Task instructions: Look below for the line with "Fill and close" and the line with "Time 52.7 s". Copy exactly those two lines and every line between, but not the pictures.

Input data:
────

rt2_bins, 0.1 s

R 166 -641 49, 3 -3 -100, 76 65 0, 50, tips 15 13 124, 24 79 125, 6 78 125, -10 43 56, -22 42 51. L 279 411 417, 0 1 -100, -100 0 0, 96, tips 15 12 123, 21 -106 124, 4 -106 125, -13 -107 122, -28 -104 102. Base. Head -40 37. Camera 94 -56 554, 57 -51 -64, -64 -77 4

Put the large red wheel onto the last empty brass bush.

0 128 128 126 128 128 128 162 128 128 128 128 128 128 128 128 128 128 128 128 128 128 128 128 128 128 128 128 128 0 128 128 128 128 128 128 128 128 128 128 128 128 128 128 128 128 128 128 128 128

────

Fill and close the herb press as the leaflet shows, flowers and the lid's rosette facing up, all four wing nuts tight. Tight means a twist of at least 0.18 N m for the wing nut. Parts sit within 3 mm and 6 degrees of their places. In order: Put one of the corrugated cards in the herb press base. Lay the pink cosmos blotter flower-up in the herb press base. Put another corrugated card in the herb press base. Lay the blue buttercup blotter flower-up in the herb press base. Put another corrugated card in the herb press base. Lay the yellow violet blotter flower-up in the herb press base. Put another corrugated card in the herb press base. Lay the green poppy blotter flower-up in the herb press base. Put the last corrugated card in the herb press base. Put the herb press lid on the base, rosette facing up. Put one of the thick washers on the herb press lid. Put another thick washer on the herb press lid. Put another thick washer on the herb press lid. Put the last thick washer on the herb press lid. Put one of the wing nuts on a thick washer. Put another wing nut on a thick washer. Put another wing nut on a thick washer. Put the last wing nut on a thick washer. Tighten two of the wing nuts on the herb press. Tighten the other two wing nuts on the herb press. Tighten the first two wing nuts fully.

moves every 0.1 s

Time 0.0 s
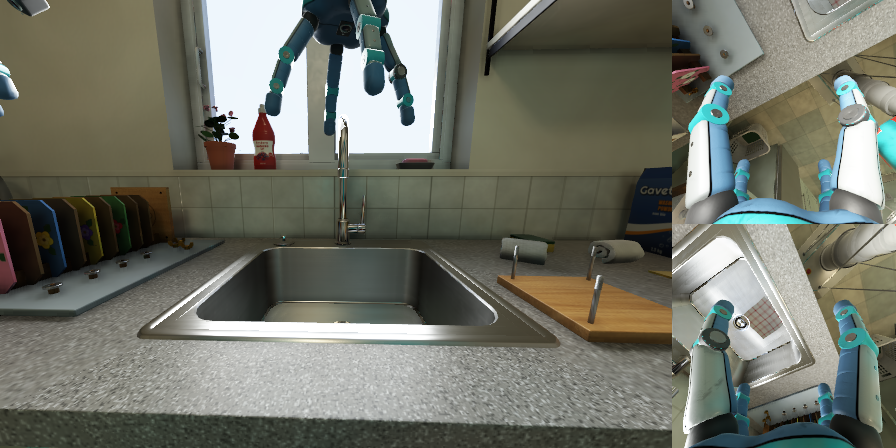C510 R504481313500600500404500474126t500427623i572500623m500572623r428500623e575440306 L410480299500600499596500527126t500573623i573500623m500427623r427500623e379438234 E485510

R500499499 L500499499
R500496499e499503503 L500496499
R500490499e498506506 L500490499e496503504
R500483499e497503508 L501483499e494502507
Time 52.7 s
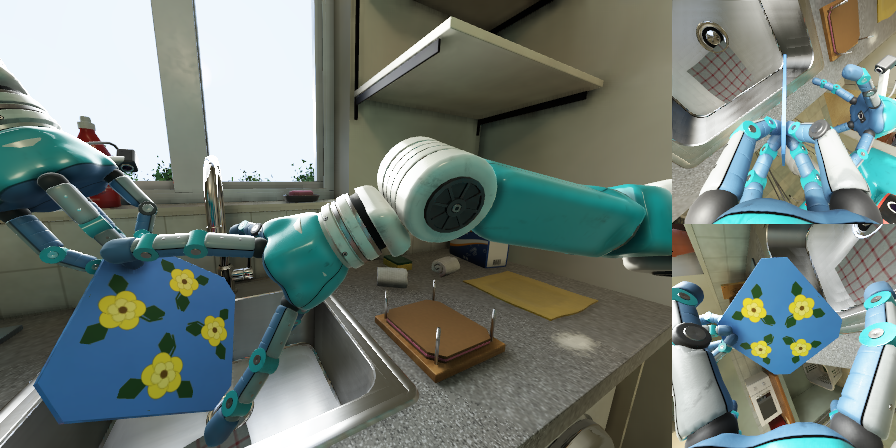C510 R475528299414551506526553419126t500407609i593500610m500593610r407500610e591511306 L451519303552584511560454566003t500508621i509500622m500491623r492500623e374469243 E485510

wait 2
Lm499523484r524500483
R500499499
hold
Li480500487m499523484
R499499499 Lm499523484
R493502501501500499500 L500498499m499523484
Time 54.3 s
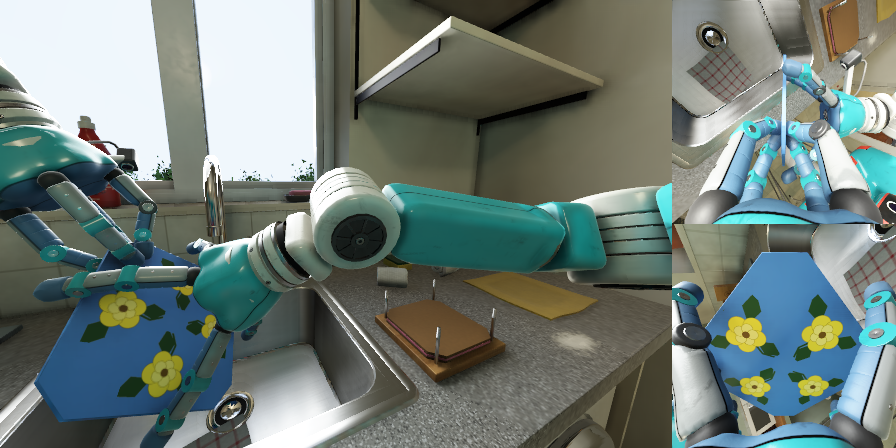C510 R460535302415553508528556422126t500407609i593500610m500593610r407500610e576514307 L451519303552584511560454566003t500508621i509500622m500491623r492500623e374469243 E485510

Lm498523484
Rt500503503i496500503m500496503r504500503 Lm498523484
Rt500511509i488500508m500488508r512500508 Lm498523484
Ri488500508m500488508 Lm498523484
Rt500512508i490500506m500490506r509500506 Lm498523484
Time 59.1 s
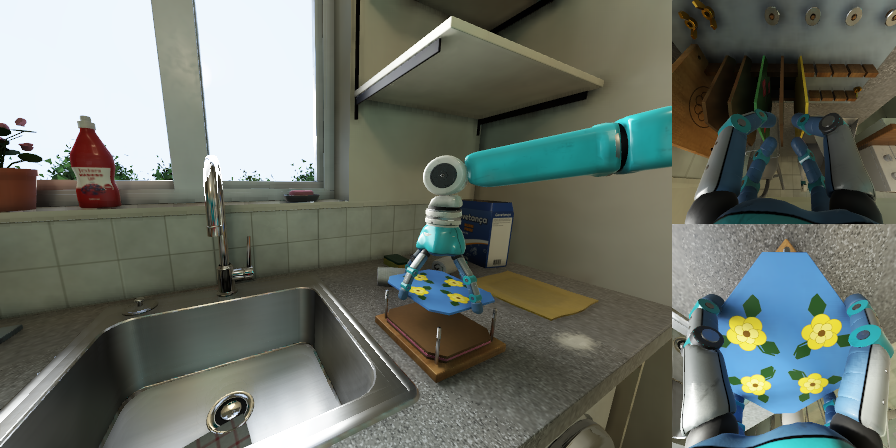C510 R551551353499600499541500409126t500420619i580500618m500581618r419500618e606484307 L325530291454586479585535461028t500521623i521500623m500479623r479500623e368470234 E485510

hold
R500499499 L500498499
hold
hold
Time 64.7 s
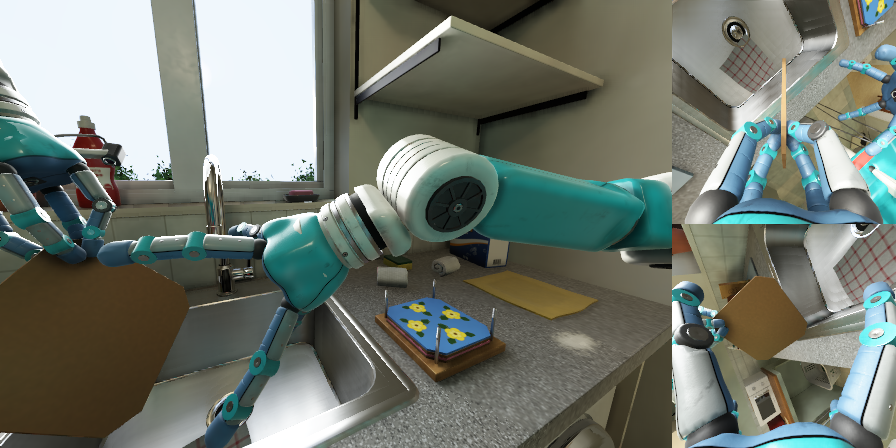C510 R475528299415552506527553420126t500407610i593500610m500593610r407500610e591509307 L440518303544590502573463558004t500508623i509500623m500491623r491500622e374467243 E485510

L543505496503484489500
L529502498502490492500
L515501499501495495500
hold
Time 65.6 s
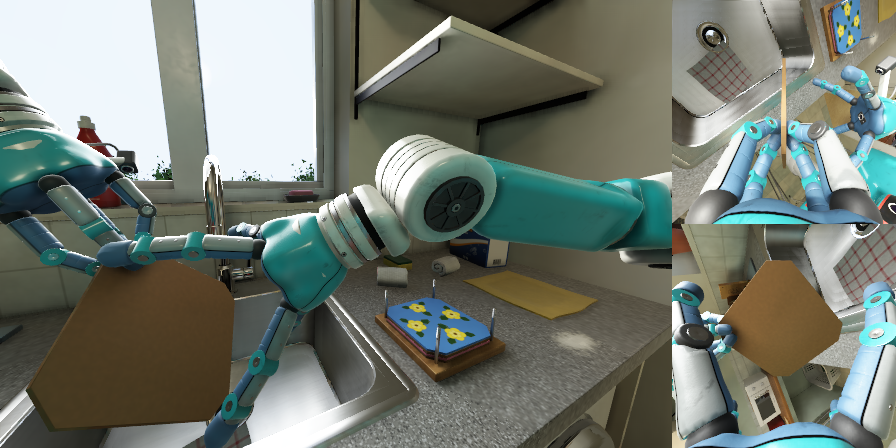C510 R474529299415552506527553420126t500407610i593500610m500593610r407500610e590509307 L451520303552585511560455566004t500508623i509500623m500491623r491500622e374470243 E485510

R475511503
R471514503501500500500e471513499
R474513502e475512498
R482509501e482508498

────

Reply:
Fill and close the herb press as the leaflet shows, flowers and the lid's rosette facing up, all four wing nuts tight. Tight means a twist of at least 0.18 N m for the wing nut. Parts sit within 3 mm and 6 degrees of their places. In order: Put one of the corrugated cards in the herb press base. Lay the pink cosmos blotter flower-up in the herb press base. Put another corrugated card in the herb press base. Lay the blue buttercup blotter flower-up in the herb press base. Put another corrugated card in the herb press base. Lay the yellow violet blotter flower-up in the herb press base. Put another corrugated card in the herb press base. Lay the green poppy blotter flower-up in the herb press base. Put the last corrugated card in the herb press base. Put the herb press lid on the base, rosette facing up. Put one of the thick washers on the herb press lid. Put another thick washer on the herb press lid. Put another thick washer on the herb press lid. Put the last thick washer on the herb press lid. Put one of the wing nuts on a thick washer. Put another wing nut on a thick washer. Put another wing nut on a thick washer. Put the last wing nut on a thick washer. Tighten two of the wing nuts on the herb press. Tighten the other two wing nuts on the herb press. Tighten the first two wing nuts fully.

moves every 0.1 s

Time 0.0 s
C510 R504481313500600500404500474126t500427623i572500623m500572623r428500623e575440306 L410480299500600499596500527126t500573623i573500623m500427623r427500623e379438234 E485510

R500499499 L500499499
R500496499e499503503 L500496499
R500490499e498506506 L500490499e496503504
R500483499e497503508 L501483499e494502507
Time 52.7 s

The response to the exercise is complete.